Ein gesundes Immunsystem schützt den Körper vor Krankheiten. Dabei wehrt es nicht nur Bakterien und andere Keime ab, sondern auch Gefahren, die im Körper entstehen. Täglich entwickeln sich im Körper eines jeden Menschen Krebszellen. Das Immunsystem zerstört sie aber, bevor sie sich vermehren und Krebs als Erkrankung verursachen.
T-Zellen als Wächter
Die Tumorabwehr läuft so ab: Spezialisierte Immunzellen, sogenannte T-Zellen, überwachen die Identität von Körperzellen, damit der Körper schnell reagieren kann. Dazu haben sie „Empfänger“ auf ihrer Oberfläche, die Checkpoints. Diese verbinden sich mit bestimmten Merkmalen, einer Art Ausweis auf der Oberfläche der umgebenden Zellen. Wenn die Immunzellen ein Merkmal als Gefahr erkennen, greifen sie diese Zellen an, zerstören sie und beseitigen den Zellabfall. Wächst bereits ein Tumor, können Abwehrzellen weitere Abwehrzellen alarmieren, um den Tumor wirksamer zu bekämpfen. Zwei Dinge sind dabei besonders wichtig: Erstens richten Immunzellen beim Angriff keine Schäden in gesunden Zellen an.

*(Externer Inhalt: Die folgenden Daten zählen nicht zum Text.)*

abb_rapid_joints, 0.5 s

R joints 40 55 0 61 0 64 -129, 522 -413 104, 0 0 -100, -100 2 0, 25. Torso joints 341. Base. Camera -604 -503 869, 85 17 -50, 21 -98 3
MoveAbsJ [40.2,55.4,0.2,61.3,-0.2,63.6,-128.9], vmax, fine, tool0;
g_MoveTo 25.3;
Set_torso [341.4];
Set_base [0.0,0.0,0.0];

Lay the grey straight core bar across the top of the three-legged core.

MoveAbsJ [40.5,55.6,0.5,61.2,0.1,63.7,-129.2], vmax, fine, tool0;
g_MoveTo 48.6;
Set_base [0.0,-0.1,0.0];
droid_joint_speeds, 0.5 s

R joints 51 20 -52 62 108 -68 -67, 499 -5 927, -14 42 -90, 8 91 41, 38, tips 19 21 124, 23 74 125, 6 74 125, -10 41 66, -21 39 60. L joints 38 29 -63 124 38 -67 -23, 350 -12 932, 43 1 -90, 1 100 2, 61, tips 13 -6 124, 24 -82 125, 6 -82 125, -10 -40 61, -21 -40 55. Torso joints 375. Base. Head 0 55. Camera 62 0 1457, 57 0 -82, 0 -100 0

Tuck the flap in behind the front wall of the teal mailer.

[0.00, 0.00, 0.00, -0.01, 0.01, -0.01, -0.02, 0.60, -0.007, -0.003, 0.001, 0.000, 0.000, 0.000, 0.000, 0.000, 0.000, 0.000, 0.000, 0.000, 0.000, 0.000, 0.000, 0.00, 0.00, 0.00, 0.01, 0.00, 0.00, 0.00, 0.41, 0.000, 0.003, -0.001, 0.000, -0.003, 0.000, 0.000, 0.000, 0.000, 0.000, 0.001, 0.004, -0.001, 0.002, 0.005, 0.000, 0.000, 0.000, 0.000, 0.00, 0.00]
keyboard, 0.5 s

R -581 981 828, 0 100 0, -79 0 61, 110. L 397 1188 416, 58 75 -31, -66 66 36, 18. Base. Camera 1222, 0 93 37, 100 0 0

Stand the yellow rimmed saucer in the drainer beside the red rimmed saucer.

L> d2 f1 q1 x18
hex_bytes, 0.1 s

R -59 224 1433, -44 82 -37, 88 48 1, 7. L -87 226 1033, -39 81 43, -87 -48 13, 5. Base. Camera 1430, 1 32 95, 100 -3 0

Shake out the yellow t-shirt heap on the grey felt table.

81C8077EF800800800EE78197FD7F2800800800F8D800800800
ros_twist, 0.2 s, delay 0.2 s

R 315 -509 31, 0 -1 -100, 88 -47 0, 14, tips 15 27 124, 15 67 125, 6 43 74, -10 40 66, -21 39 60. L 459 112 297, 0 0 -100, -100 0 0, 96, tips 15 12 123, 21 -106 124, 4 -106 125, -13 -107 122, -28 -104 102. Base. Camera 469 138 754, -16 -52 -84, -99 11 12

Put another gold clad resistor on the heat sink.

Zweitens kehren die Immunzellen nach dem Kampf wieder in ihren Ruhezustand zurück. Trotz dieser wirksamen Schutzmechanismen erkranken 45 Prozent der Menschen im Laufe ihres Lebens an Krebs. Mit zunehmendem Alter funktioniert das Immunsystem schlechter und das Risiko einer Krebserkrankung steigt. Auch Veranlagung, männliches Geschlecht und eine ungesunde Lebensweise spielen eine Rolle. Rauchen ist dabei einer der größten (vermeidbaren!) Risikofaktoren.
Zu viel Abwehr schadet
Wenn das Immunsystem ständig zu aktiv ist, werden gesunde Zellen geschädigt. Eine überschießende Immunabwehr führt zu Autoimmunerkrankungen, zu denen auch entzündlich-rheumatische Erkrankungen gehören.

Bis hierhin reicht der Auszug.